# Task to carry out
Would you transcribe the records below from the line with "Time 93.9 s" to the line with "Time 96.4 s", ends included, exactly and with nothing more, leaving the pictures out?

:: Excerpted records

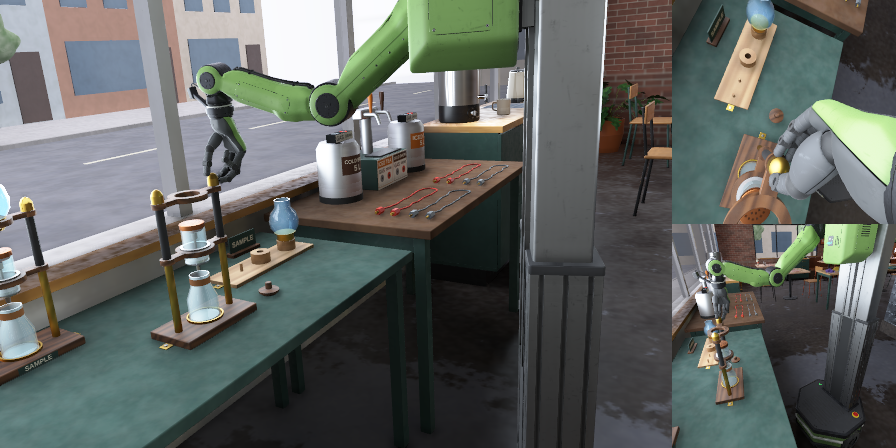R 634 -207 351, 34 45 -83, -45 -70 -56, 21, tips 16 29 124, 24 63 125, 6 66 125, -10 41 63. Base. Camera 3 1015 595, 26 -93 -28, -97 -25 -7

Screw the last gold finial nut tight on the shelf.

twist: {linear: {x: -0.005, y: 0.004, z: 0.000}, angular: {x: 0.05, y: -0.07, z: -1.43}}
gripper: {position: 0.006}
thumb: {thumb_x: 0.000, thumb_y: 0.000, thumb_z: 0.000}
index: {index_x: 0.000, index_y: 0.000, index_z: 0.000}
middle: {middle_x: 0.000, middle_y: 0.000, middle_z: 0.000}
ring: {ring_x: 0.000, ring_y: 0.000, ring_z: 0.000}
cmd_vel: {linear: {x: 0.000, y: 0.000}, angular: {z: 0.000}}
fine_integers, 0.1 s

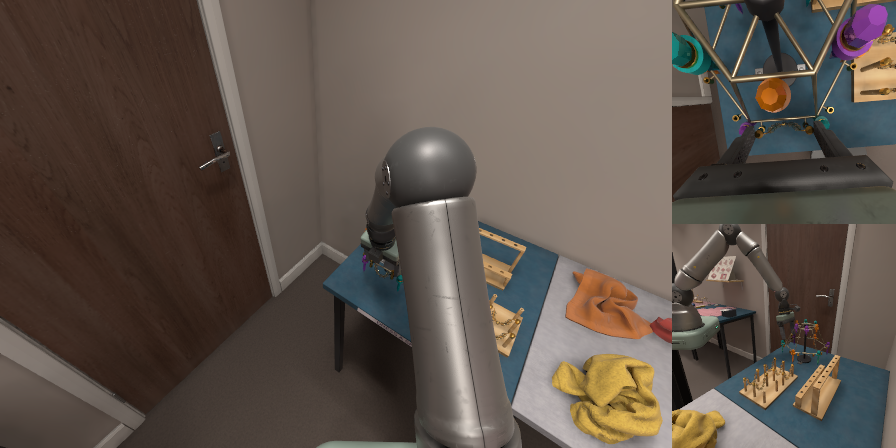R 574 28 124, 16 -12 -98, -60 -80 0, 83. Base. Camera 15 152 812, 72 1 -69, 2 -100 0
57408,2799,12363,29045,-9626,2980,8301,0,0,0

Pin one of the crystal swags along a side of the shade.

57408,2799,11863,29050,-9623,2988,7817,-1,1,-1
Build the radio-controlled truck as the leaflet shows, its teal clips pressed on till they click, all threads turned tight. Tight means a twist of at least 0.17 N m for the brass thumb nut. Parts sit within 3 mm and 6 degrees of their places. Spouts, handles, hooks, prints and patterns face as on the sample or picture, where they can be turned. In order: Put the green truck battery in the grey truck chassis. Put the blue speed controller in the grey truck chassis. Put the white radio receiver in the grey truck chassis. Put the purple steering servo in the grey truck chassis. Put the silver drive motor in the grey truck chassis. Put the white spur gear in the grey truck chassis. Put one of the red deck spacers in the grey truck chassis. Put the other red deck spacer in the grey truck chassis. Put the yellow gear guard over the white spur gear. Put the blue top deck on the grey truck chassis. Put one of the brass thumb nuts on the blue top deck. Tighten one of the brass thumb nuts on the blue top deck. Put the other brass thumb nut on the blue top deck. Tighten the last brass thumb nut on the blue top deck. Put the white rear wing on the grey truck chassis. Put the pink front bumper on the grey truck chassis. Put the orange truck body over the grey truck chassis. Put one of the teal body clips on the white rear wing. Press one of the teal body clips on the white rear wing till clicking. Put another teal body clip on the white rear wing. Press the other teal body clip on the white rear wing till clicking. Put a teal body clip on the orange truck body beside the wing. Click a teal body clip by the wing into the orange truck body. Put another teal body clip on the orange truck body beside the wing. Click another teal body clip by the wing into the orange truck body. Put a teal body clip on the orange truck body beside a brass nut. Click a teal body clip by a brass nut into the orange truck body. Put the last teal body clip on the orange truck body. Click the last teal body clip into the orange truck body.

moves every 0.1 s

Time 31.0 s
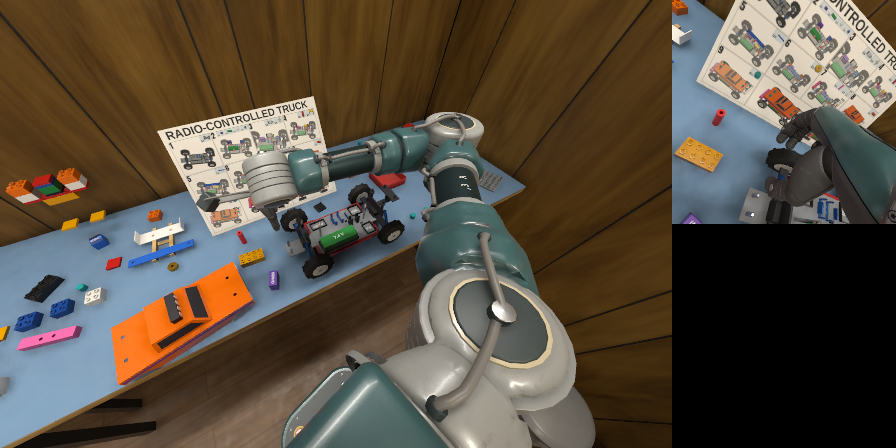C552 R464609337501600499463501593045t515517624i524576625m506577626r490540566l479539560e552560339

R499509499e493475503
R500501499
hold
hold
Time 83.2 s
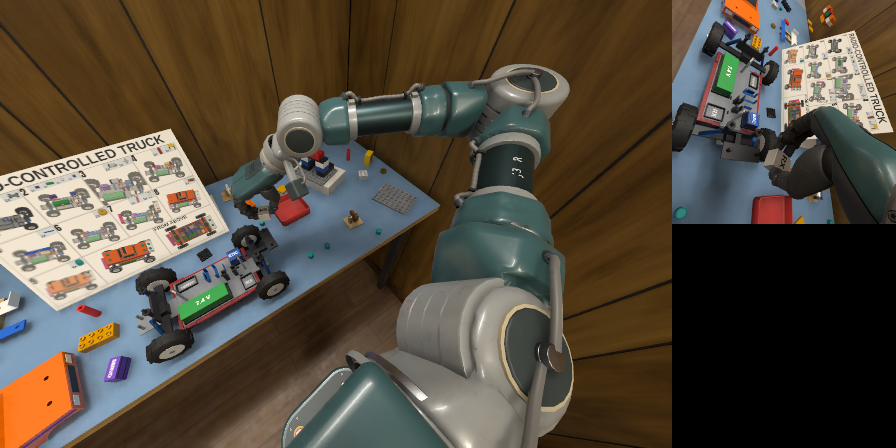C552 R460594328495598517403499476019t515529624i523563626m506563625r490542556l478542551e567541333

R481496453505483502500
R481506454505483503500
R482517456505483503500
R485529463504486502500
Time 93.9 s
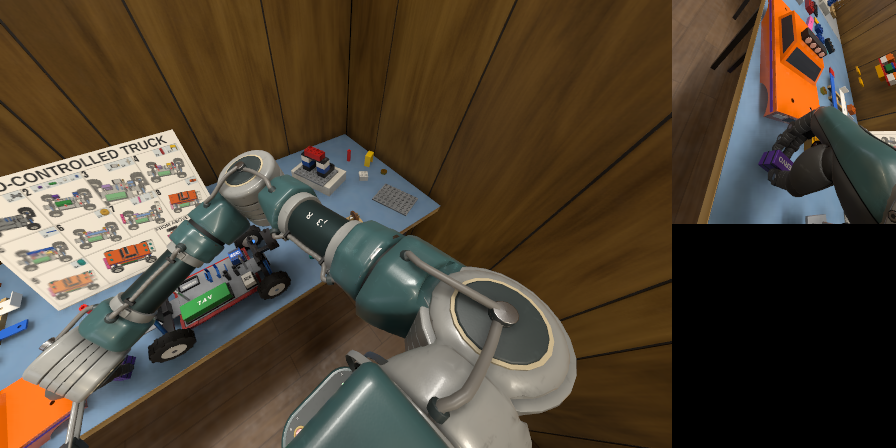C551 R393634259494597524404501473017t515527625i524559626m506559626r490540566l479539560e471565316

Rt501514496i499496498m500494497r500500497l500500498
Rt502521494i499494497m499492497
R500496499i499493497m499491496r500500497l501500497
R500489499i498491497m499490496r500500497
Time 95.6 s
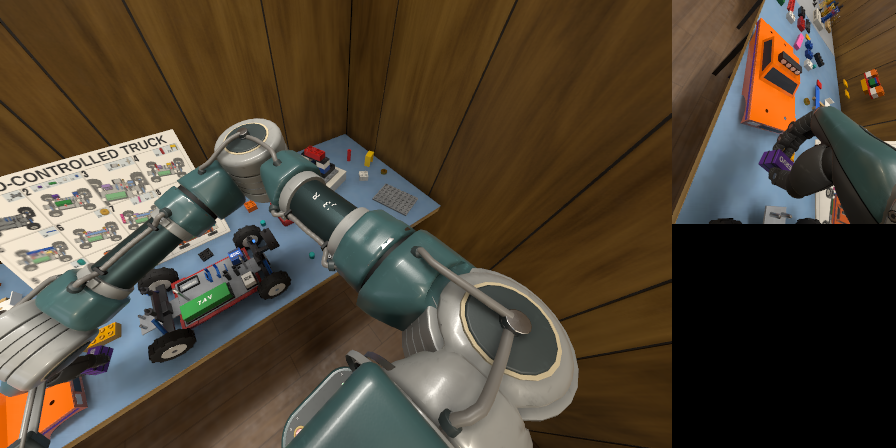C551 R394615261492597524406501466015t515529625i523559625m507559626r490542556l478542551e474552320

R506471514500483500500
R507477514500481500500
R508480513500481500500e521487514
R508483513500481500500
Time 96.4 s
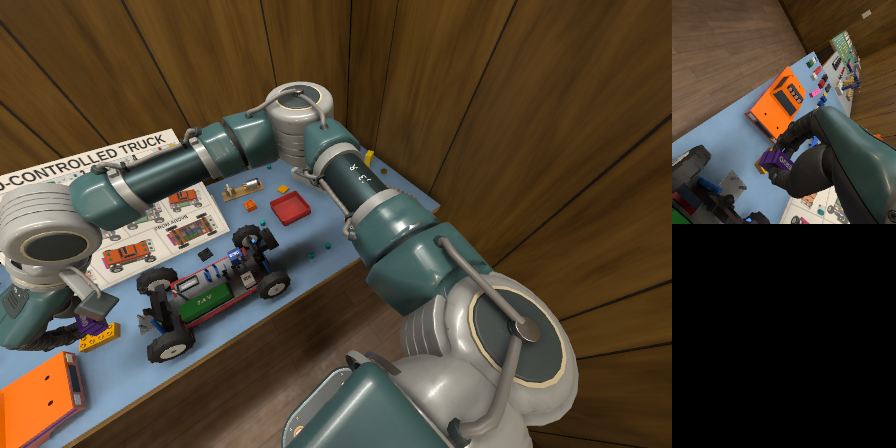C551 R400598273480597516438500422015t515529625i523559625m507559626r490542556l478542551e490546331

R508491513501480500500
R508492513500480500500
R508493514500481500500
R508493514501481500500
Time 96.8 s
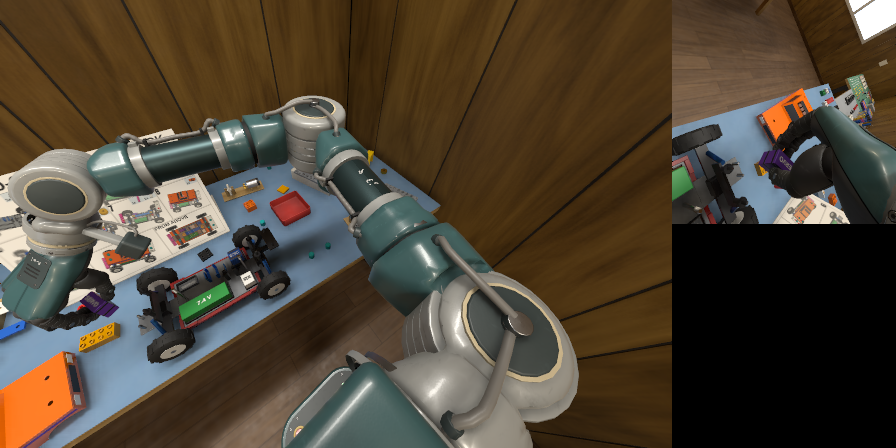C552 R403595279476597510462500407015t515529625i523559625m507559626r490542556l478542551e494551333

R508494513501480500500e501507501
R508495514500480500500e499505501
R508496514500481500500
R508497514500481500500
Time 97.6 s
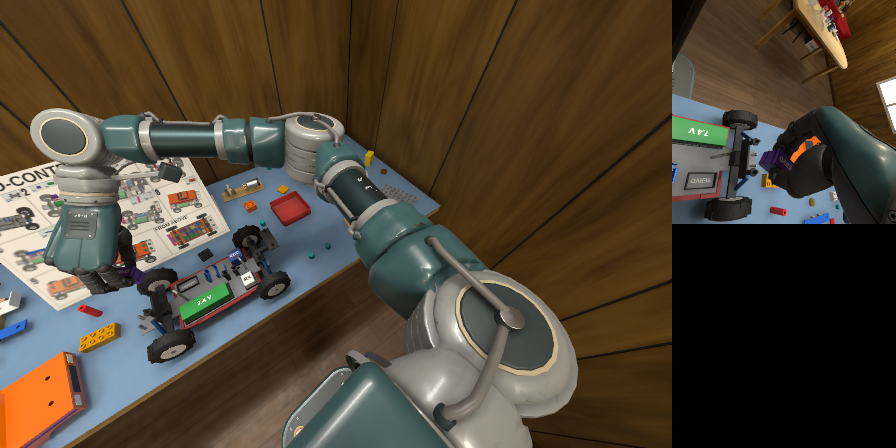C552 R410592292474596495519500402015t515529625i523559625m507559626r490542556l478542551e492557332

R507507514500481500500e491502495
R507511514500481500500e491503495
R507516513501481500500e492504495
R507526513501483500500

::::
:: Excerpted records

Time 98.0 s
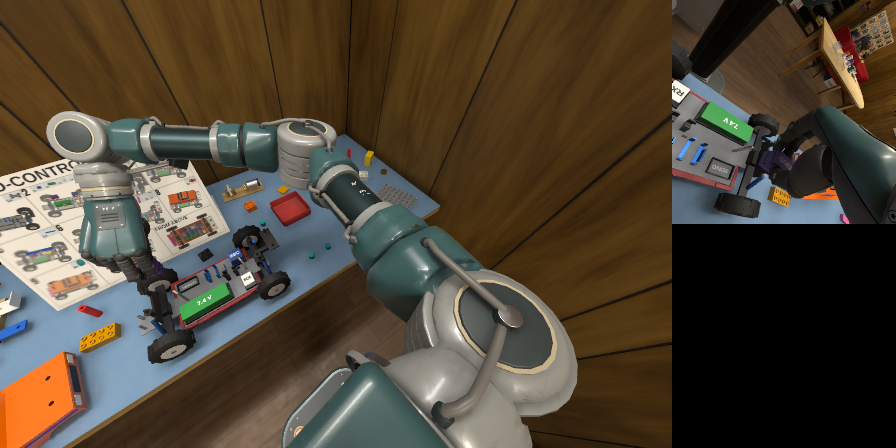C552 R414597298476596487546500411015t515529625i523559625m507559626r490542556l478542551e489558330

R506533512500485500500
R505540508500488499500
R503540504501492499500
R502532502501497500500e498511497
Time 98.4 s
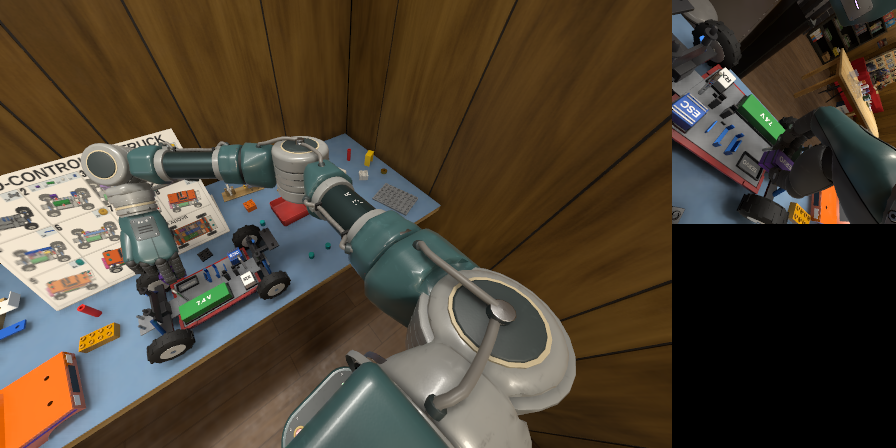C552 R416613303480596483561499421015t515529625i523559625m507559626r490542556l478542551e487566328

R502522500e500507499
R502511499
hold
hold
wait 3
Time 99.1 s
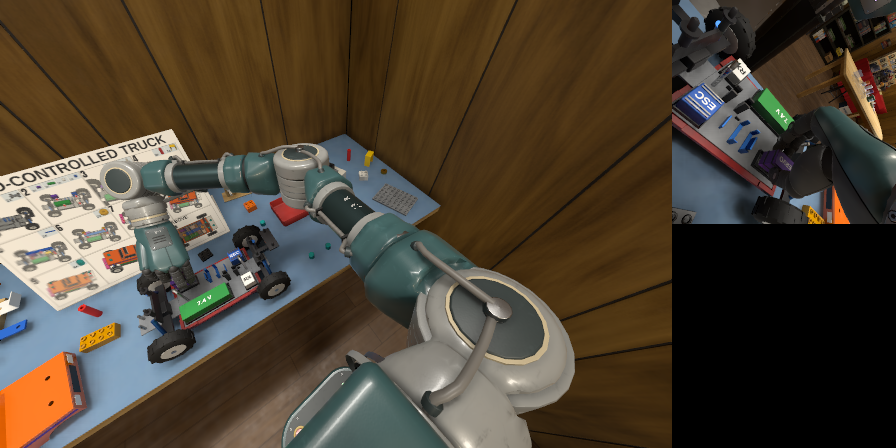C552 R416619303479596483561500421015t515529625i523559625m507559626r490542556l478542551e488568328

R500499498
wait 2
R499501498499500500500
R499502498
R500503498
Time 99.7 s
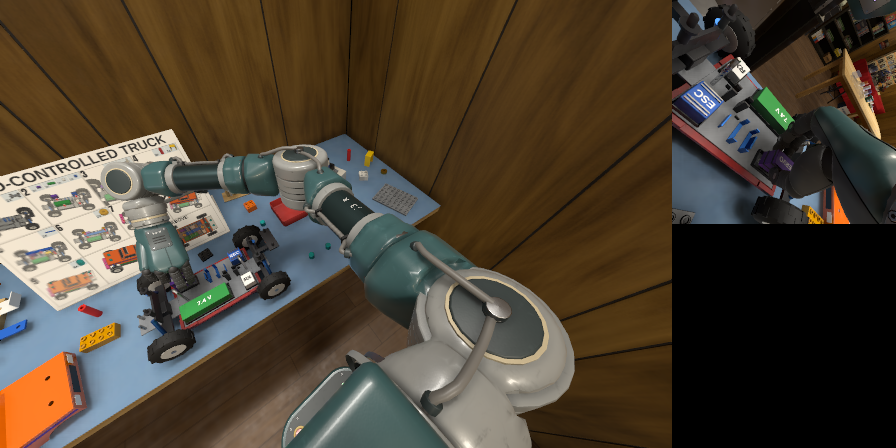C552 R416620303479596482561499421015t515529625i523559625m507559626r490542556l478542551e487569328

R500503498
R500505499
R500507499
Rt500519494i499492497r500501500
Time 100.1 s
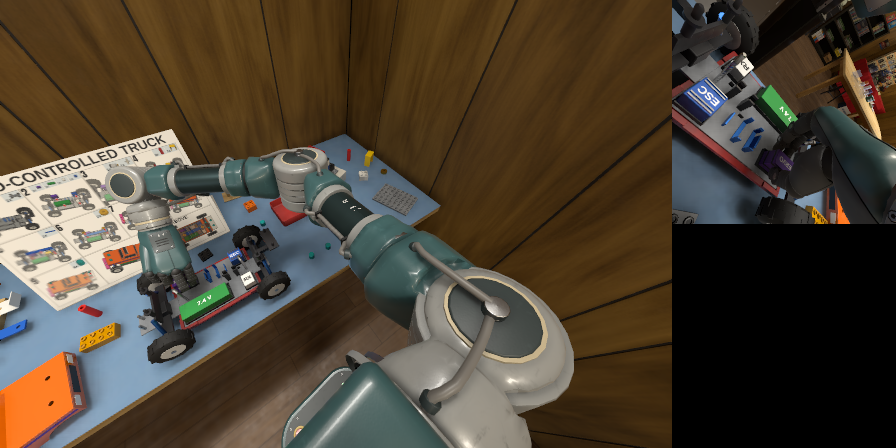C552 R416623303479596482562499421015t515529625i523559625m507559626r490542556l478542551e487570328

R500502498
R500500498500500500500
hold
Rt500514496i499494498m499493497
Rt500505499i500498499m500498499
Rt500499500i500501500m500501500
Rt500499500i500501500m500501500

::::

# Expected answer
Time 93.9 s
C551 R393634259494597524404501473017t515527625i524559626m506559626r490540566l479539560e471565316

Rt501514496i499496498m500494497r500500497l500500498
Rt502521494i499494497m499492497
R500496499i499493497m499491496r500500497l501500497
R500489499i498491497m499490496r500500497
Time 95.6 s
C551 R394615261492597524406501466015t515529625i523559625m507559626r490542556l478542551e474552320

R506471514500483500500
R507477514500481500500
R508480513500481500500e521487514
R508483513500481500500
Time 96.4 s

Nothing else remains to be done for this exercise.